I used KE = (m*v^2)/2 = (3*k*T)/2 solely to calculate the gas temperature. Are you saying that the temperature at the top of the container (in a gravitational field) should be calculated from total enery (KE + PE), in other words adding the mgh term?

Take a 1m container with a single atom at the top with a "thermal velocity" of, say, 500 m/s. Make its velocity vector vertically downwards. By the time it reaches the bottom its velocity will be 509.81 m/s. It will rebound endlessly with this velocity at the bottom and 500 m/s at the top. The total energy within the container (KE + PE) is conserved, and the vertical velocity profile (and hence temperature) of the atom is constantly repeating. Correct?

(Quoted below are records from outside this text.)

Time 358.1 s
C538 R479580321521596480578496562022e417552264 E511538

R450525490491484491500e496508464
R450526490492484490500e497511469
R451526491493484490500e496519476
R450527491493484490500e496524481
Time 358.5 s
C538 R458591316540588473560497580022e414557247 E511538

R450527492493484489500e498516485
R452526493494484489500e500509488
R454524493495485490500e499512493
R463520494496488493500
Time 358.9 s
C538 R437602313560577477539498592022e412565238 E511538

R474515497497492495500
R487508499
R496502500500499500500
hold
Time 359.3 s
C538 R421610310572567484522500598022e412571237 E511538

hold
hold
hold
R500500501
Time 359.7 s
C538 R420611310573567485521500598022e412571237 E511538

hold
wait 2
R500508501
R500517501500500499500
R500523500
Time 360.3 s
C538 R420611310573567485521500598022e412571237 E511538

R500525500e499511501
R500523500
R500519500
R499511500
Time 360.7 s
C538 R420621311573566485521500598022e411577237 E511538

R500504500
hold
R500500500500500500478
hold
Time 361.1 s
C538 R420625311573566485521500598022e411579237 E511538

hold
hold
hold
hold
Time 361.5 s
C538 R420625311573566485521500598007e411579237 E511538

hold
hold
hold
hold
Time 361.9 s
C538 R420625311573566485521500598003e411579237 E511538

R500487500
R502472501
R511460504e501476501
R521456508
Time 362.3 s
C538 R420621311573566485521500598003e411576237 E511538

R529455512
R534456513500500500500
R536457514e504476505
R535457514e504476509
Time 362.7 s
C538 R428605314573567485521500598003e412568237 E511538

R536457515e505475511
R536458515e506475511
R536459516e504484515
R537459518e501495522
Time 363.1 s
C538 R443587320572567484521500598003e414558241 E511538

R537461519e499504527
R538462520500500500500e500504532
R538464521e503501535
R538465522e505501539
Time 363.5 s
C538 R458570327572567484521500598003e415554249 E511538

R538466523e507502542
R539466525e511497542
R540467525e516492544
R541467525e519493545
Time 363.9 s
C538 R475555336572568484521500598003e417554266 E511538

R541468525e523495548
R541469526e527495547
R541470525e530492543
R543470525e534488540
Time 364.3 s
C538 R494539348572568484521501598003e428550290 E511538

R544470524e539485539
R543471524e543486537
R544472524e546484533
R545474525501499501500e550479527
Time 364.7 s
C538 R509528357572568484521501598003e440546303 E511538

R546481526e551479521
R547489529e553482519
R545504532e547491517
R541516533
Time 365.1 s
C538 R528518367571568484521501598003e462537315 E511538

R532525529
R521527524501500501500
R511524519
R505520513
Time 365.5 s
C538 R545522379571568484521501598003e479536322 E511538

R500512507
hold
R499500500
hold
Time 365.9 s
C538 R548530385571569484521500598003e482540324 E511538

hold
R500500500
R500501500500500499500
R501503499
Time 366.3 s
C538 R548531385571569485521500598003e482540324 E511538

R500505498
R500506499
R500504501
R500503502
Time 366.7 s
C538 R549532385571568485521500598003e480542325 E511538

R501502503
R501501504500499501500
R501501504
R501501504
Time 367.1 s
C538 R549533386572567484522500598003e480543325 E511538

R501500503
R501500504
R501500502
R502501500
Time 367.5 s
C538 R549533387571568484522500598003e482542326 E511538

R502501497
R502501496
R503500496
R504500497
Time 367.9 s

OK, so take my single atom (which is "hotter" at the bottom) and multiply by a few billion - and on the way down it met another atom coming up - and statistical mechanics takes over. However, with perfectly elastic collisions, I think that the velocity (and hence temperature) profile would be maintained.

QED?

Now rambling, but.........

The Second Law would apply, and the temperature would equalise - after an almost infinite amount of time. As the momentum exchange (for the single atom) with the Earth would produce a net force (being higher at the bottom than the top) the Earth's trajectory would shift untlil the atom was at a constant velocity of 500 m/s.

With a single bound he was free! Now off to the pub...

Thought from the pub - an identical container at the opposite side of the Earth would produce an equal and opposite momentum exchange, and hence force, therefore the Earth would remain fixed in inertial space.

Energy conserved, momentum conserved, entropy increasing and temperaures equalising - what's not to like?